Status: initial implementation. The full specification lives in docs/specs/; the public API in docs/specs/contracts/public-api.md; the test vectors in docs/specs/test-vectors/. The implementation lives in src/fancychunk/ and covers the three required pipeline stages plus the two optional helpers (embed_with_late_chunking, heading_paths).

Quick start

import numpy as np
from fancychunk import (
    split_sentences,
    split_chunklets,
    split_chunks,
    heading_paths,
)

doc = open("README.md").read()
sentences = split_sentences(doc, max_len=2048)
chunklets = split_chunklets(sentences, max_size=2048)
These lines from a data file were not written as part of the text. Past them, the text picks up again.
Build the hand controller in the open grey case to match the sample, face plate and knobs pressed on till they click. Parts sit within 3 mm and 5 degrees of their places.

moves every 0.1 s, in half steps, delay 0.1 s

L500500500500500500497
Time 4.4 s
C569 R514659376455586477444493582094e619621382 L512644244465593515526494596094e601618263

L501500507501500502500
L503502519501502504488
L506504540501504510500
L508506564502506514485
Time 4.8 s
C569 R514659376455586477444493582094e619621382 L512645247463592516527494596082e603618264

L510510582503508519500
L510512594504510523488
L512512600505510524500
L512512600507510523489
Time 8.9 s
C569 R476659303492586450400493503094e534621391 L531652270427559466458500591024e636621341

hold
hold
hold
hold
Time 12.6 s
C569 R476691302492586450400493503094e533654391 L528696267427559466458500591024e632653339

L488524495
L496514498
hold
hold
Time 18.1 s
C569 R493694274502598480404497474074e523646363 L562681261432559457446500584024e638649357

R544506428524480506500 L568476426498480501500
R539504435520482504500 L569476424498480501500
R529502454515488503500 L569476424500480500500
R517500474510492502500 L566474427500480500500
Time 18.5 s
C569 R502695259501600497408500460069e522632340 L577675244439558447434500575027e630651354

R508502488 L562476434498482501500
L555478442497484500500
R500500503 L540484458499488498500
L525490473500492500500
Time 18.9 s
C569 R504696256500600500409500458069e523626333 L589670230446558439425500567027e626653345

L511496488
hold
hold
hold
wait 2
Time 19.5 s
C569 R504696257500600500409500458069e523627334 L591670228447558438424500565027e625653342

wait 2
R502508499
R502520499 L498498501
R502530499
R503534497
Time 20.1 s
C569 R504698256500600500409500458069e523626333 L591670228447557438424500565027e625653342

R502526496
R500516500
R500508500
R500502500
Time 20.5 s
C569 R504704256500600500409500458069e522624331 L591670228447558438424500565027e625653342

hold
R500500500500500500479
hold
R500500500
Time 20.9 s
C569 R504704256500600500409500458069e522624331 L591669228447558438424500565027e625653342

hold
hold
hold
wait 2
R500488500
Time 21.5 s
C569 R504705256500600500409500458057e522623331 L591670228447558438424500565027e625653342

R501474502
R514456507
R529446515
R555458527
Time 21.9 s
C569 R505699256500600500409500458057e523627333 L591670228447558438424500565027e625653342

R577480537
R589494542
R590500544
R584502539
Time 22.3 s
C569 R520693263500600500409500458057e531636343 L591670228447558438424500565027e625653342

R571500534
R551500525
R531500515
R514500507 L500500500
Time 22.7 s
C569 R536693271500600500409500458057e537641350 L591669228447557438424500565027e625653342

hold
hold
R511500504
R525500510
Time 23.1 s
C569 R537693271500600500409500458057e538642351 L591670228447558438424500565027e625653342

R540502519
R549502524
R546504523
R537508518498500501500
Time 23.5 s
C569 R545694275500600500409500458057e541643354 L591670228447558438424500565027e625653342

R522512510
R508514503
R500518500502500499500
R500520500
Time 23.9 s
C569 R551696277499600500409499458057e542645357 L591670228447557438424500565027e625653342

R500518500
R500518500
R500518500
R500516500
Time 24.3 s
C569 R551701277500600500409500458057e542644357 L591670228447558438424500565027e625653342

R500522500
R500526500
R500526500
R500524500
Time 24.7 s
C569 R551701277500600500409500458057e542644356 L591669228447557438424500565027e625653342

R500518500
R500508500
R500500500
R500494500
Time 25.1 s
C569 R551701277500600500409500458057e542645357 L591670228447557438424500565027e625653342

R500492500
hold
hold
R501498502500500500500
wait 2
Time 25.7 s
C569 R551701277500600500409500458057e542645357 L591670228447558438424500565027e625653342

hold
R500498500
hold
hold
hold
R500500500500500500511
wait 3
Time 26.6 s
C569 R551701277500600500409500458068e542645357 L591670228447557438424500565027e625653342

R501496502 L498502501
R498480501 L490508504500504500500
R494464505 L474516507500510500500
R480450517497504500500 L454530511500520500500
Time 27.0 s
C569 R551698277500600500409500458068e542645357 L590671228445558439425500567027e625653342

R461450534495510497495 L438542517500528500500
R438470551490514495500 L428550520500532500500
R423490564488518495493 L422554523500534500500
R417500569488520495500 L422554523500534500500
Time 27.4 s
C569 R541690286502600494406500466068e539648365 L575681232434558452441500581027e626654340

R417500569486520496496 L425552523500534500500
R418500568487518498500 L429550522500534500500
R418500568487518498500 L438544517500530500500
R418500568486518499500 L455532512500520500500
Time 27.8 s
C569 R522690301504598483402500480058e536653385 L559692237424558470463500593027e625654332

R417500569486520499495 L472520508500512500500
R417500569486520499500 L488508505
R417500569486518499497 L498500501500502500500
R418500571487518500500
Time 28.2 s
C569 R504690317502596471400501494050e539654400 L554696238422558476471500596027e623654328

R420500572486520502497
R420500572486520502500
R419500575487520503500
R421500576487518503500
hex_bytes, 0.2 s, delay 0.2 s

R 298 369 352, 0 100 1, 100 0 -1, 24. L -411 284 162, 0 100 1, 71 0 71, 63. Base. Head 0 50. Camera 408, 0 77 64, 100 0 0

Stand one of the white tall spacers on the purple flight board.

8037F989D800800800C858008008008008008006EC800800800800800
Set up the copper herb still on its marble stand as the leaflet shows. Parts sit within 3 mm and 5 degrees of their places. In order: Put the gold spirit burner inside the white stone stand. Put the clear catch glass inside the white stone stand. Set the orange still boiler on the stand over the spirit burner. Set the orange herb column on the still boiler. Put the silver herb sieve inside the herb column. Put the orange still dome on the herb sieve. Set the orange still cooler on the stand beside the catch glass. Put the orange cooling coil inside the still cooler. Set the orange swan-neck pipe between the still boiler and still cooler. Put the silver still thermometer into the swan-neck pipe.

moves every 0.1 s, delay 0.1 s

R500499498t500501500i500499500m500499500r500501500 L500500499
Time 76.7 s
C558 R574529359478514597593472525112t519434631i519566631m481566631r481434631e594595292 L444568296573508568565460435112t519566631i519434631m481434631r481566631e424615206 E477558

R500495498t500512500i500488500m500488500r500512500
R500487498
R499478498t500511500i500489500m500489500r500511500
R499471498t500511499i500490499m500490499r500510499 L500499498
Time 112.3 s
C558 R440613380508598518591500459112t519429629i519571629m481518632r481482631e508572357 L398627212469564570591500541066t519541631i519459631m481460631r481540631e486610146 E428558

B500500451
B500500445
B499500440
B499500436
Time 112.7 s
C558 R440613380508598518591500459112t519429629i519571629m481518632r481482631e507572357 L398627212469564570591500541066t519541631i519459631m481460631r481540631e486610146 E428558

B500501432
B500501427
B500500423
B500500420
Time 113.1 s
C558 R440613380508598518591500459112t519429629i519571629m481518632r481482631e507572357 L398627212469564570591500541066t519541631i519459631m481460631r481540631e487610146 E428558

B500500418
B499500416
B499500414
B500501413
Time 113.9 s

# Caller supplies the embedding matrix; embedding is not part of
# fancychunk's core pipeline. Any deterministic embedder works.
embeddings = my_embedder(chunklets)
chunks, chunk_embeddings = split_chunks(chunklets, embeddings, max_size=2048)
paths = heading_paths(chunks)

Late chunking — bring your own embedder

embed_with_late_chunking is an optional stage that improves retrieval quality on documents with anaphoric references ("it", "this method", "the algorithm") by giving each sentence an embedding computed in the context of its neighbours. It costs about 4 MTEB points on retrieval benchmarks vs. naive per-chunklet embedding, at the price of ~30% more compute.

The library doesn't ship any embedding model. It owns the algorithm — segment planning with backward preamble, mean-pool per sentence, preamble discard, optional L2 normalize — and delegates everything tokenizer-specific to a caller-supplied SegmentEmbedder. The contract is two methods and one attribute:

class SegmentEmbedder(Protocol):
    n_ctx: int
    def count_tokens(self, sentences: list[str]) -> list[int]: ...
    def embed_segment(
        self, sentences: list[str]
    ) -> tuple[NDArray, list[int]]: ...

Adapters for three deployment shapes ship as runnable examples:

File Backend Best for
examples/embedders/qwen3_mlx.py MLX + Qwen3-Embedding Apple Silicon; offline / batch
examples/embedders/huggingface_offsets.py HuggingFace transformers Any platform; recommended default
examples/embedders/remote_http.py HTTP client + local tokenizer When the GPU lives on another machine

See examples/embedders/README.md for guidance on picking an alignment method (offset-based vs. sentinel-token), handling special tokens, and writing your own adapter — typically ~20 lines of glue.

Wire it into the pipeline between stages 2 and 3:

from examples.embedders.huggingface_offsets import HFOffsetEmbedder
from fancychunk import (
    embed_with_late_chunking,
    split_chunklets,
    split_chunks,
    split_sentences,
)

embedder = HFOffsetEmbedder("BAAI/bge-m3")

sentences = split_sentences(doc, max_len=2048)
chunklets = split_chunklets(sentences, max_size=2048)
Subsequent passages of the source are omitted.